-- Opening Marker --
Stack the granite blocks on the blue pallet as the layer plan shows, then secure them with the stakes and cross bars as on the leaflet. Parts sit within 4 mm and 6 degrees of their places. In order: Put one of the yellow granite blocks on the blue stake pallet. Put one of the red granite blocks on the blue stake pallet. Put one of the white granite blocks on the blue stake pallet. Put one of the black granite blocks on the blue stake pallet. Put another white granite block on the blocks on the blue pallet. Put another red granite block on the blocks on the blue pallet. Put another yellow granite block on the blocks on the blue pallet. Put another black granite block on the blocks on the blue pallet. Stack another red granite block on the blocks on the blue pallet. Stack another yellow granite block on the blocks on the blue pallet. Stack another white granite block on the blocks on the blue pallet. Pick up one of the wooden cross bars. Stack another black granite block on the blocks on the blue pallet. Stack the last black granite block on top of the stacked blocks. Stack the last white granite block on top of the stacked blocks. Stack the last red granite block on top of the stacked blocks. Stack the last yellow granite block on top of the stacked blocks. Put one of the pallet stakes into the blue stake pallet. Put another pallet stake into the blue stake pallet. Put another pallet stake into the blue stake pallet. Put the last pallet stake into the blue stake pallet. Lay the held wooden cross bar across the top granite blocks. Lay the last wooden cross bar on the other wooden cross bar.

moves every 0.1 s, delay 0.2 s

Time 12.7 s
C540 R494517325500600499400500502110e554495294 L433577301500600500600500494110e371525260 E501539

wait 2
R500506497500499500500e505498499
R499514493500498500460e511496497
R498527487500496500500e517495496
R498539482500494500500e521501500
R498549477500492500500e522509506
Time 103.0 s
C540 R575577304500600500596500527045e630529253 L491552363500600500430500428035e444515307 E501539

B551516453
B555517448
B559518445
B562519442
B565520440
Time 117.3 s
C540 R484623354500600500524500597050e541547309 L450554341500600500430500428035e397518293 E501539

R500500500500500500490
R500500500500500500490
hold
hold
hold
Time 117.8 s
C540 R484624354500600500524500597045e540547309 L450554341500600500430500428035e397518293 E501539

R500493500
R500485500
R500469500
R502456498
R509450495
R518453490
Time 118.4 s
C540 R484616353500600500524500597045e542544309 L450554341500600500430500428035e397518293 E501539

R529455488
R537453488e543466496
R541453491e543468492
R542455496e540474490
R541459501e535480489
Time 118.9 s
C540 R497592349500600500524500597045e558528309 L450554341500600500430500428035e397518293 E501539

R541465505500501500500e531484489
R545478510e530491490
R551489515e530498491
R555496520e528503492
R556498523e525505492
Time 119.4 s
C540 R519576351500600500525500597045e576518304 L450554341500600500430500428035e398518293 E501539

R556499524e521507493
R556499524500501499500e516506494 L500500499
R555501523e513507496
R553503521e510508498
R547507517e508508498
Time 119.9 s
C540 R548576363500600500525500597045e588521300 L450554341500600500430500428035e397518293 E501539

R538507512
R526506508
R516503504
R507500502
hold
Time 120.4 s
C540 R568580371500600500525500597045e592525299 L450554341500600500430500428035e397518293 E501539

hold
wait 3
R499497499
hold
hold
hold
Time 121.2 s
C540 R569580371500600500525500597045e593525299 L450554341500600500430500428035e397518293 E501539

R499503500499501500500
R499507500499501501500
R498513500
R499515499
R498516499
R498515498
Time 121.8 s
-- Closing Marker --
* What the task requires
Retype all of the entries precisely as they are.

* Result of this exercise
Stack the granite blocks on the blue pallet as the layer plan shows, then secure them with the stakes and cross bars as on the leaflet. Parts sit within 4 mm and 6 degrees of their places. In order: Put one of the yellow granite blocks on the blue stake pallet. Put one of the red granite blocks on the blue stake pallet. Put one of the white granite blocks on the blue stake pallet. Put one of the black granite blocks on the blue stake pallet. Put another white granite block on the blocks on the blue pallet. Put another red granite block on the blocks on the blue pallet. Put another yellow granite block on the blocks on the blue pallet. Put another black granite block on the blocks on the blue pallet. Stack another red granite block on the blocks on the blue pallet. Stack another yellow granite block on the blocks on the blue pallet. Stack another white granite block on the blocks on the blue pallet. Pick up one of the wooden cross bars. Stack another black granite block on the blocks on the blue pallet. Stack the last black granite block on top of the stacked blocks. Stack the last white granite block on top of the stacked blocks. Stack the last red granite block on top of the stacked blocks. Stack the last yellow granite block on top of the stacked blocks. Put one of the pallet stakes into the blue stake pallet. Put another pallet stake into the blue stake pallet. Put another pallet stake into the blue stake pallet. Put the last pallet stake into the blue stake pallet. Lay the held wooden cross bar across the top granite blocks. Lay the last wooden cross bar on the other wooden cross bar.

moves every 0.1 s, delay 0.2 s

Time 12.7 s
C540 R494517325500600499400500502110e554495294 L433577301500600500600500494110e371525260 E501539

wait 2
R500506497500499500500e505498499
R499514493500498500460e511496497
R498527487500496500500e517495496
R498539482500494500500e521501500
R498549477500492500500e522509506
Time 103.0 s
C540 R575577304500600500596500527045e630529253 L491552363500600500430500428035e444515307 E501539

B551516453
B555517448
B559518445
B562519442
B565520440
Time 117.3 s
C540 R484623354500600500524500597050e541547309 L450554341500600500430500428035e397518293 E501539

R500500500500500500490
R500500500500500500490
hold
hold
hold
Time 117.8 s
C540 R484624354500600500524500597045e540547309 L450554341500600500430500428035e397518293 E501539

R500493500
R500485500
R500469500
R502456498
R509450495
R518453490
Time 118.4 s
C540 R484616353500600500524500597045e542544309 L450554341500600500430500428035e397518293 E501539

R529455488
R537453488e543466496
R541453491e543468492
R542455496e540474490
R541459501e535480489
Time 118.9 s
C540 R497592349500600500524500597045e558528309 L450554341500600500430500428035e397518293 E501539

R541465505500501500500e531484489
R545478510e530491490
R551489515e530498491
R555496520e528503492
R556498523e525505492
Time 119.4 s
C540 R519576351500600500525500597045e576518304 L450554341500600500430500428035e398518293 E501539

R556499524e521507493
R556499524500501499500e516506494 L500500499
R555501523e513507496
R553503521e510508498
R547507517e508508498
Time 119.9 s
C540 R548576363500600500525500597045e588521300 L450554341500600500430500428035e397518293 E501539

R538507512
R526506508
R516503504
R507500502
hold
Time 120.4 s
C540 R568580371500600500525500597045e592525299 L450554341500600500430500428035e397518293 E501539

hold
wait 3
R499497499
hold
hold
hold
Time 121.2 s
C540 R569580371500600500525500597045e593525299 L450554341500600500430500428035e397518293 E501539

R499503500499501500500
R499507500499501501500
R498513500
R499515499
R498516499
R498515498
Time 121.8 s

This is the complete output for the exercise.